Unsymmetric vesicles with a different design on each side for near-infrared fluorescence imaging of tumor tissues

Abstract

Spherical vesicular assemblies with unsymmetric membranes are prepared from A₃B-type and AB′-type peptides with different helix senses in the hydrophobic B and B′ blocks under the control of three associated factors: stereo-complex formation, dipole–dipole interactions, and steric effects. [(Sar)₂₆]₃-b-(L-Leu-Aib)₆ (A₃BL), (Sar)₂₇-b-(L-Leu-Aib)₆ (ABL), (Sar)₂₈-b-(D-Leu-Aib)₆ (ABD), lipoic-acid terminated ABL (lipoABL), and lipoic-acid terminated ABD (lipoABD) are mixed while keeping equimolar ratios of the total amounts of the right- and the left-handed helices.
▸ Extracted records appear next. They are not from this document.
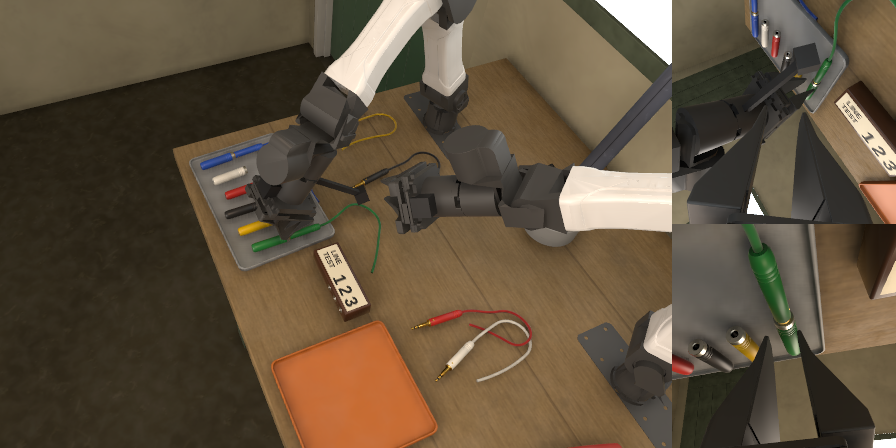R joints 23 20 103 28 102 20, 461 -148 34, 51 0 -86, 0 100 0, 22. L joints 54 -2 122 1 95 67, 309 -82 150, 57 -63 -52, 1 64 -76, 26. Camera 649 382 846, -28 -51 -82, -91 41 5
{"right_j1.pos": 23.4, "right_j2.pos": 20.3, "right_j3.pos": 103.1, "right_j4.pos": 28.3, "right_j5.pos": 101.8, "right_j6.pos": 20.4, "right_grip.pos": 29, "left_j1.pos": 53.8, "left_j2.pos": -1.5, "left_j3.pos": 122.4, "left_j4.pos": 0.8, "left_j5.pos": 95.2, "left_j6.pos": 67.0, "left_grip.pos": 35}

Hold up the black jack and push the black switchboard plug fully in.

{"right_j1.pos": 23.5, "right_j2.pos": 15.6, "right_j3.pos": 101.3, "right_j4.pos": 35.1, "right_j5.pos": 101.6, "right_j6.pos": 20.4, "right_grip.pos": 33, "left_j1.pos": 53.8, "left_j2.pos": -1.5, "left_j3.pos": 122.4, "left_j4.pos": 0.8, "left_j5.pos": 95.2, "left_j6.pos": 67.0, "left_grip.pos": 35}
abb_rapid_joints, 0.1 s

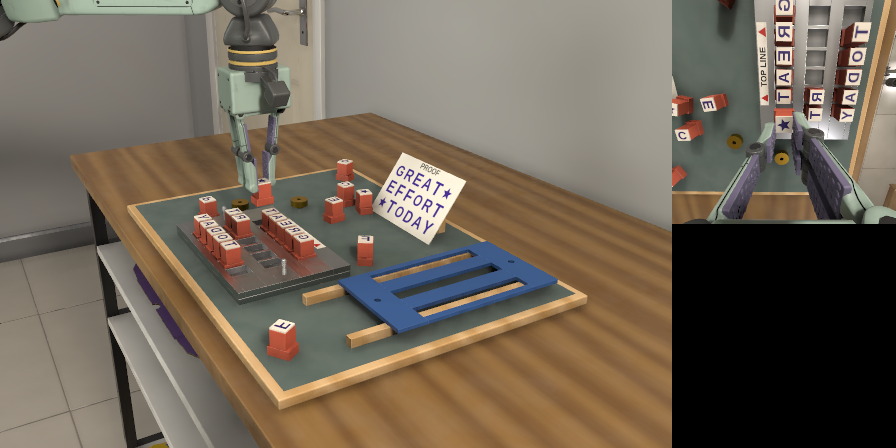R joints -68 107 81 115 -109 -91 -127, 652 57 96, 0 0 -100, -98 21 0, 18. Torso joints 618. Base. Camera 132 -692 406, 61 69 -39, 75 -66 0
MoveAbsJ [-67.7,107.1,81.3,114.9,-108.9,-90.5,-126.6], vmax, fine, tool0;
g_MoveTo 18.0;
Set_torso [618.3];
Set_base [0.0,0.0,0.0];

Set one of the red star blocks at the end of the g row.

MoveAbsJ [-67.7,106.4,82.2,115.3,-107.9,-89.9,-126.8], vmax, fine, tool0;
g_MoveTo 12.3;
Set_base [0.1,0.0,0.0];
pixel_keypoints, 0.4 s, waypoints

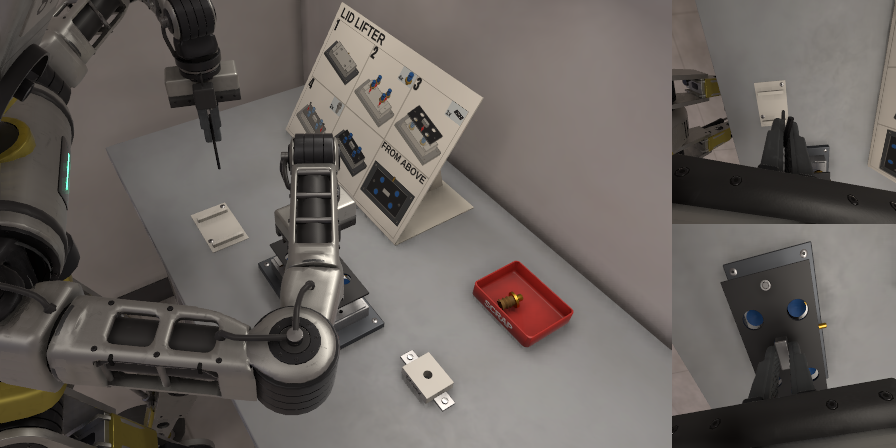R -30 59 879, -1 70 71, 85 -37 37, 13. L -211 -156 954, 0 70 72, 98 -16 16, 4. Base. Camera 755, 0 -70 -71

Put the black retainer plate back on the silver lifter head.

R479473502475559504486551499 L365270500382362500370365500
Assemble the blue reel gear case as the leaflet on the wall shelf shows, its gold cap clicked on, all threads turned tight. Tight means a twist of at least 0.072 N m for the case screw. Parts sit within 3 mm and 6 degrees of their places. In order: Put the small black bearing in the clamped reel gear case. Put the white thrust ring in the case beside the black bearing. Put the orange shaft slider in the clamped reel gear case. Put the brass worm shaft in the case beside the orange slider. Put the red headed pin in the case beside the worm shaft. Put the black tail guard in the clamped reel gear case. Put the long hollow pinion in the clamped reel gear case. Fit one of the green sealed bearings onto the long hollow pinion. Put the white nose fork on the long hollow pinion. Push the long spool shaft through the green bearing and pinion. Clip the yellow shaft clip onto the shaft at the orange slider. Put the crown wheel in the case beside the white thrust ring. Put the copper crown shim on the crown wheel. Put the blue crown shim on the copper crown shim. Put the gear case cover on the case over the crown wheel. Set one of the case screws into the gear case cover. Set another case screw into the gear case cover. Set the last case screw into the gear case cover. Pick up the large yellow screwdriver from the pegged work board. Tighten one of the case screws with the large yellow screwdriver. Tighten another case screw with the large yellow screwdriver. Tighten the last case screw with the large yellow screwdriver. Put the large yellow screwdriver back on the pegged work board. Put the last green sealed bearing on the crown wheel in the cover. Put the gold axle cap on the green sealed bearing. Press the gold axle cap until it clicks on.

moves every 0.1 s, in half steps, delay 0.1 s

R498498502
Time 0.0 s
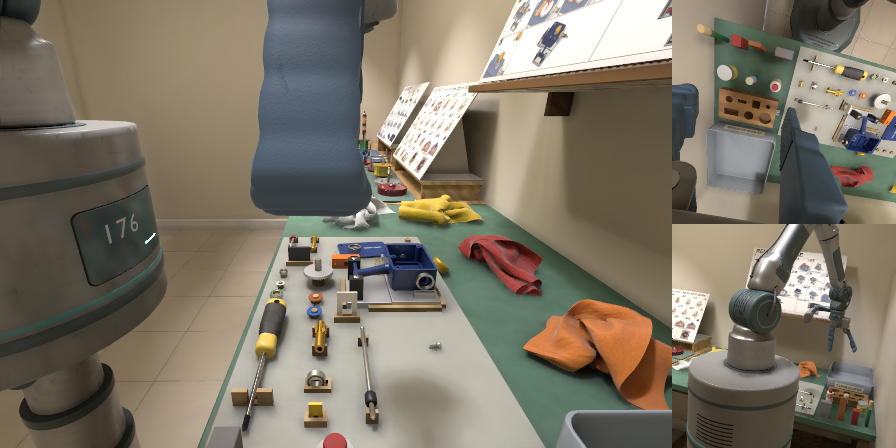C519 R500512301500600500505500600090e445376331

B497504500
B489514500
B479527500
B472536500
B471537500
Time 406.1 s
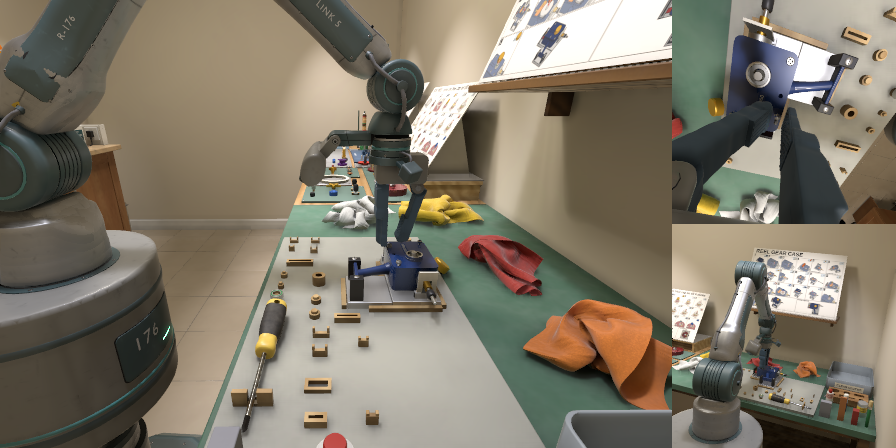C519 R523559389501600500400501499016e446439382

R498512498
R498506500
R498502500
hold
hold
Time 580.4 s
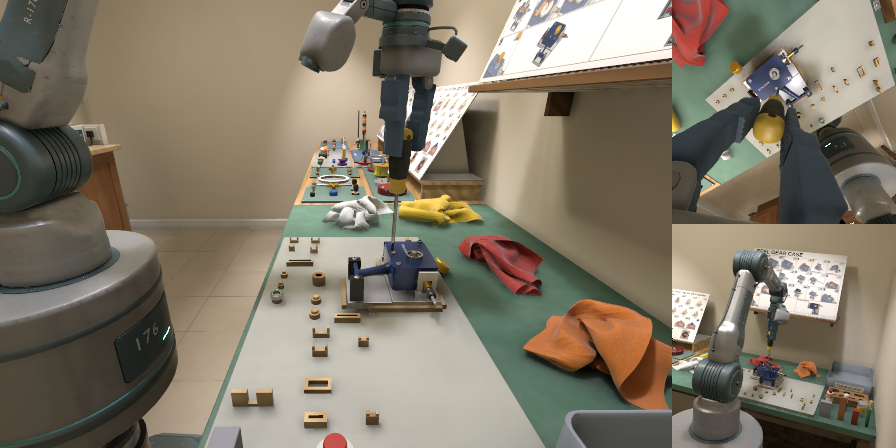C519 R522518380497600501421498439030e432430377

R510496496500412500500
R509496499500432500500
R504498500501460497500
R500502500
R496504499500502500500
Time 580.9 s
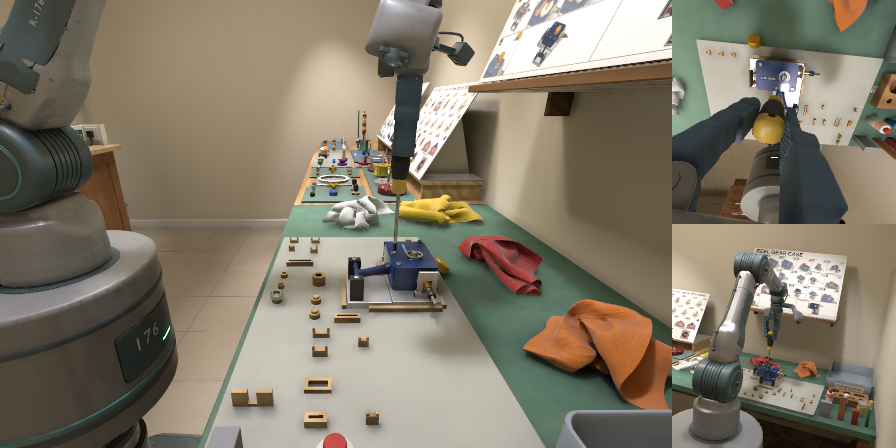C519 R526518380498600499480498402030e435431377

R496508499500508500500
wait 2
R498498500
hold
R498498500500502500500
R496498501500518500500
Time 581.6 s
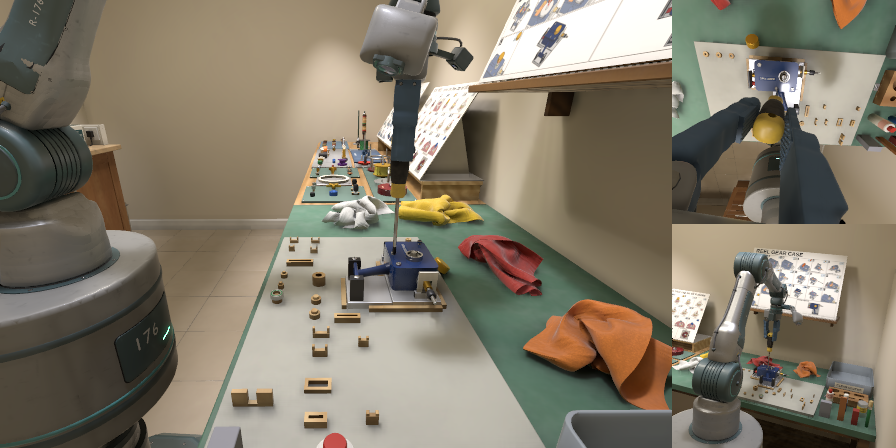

When A₃BL exceeds more than 60% of all the right-handed helices of the mixture, the unsymmetric vesicles are formed, as indicated by the selective adsorption of gold nanoparticles on the vesicle surface observed by TEM. The unsymmetric vesicles are also prepared using ICGABL and ICGABD with a near-infrared fluorophore, indocyanine green (ICG), at the terminals of ABL and ABD. The unsymmetric vesicle formation is verified by fluorescence quenching with the addition of In ions to the solution. When these vesicles are injected into tumor-bearing mice, the vesicles are effectively accumulated into tumor tissues via the EPR effect. The unsymmetric vesicle containing ICG at the inward surface induces less IgM production than that with ICG at the outward surface. More stealth vesicles in the blood stream are therefore obtainable by concealing the imaging fluorophores in the vesicle.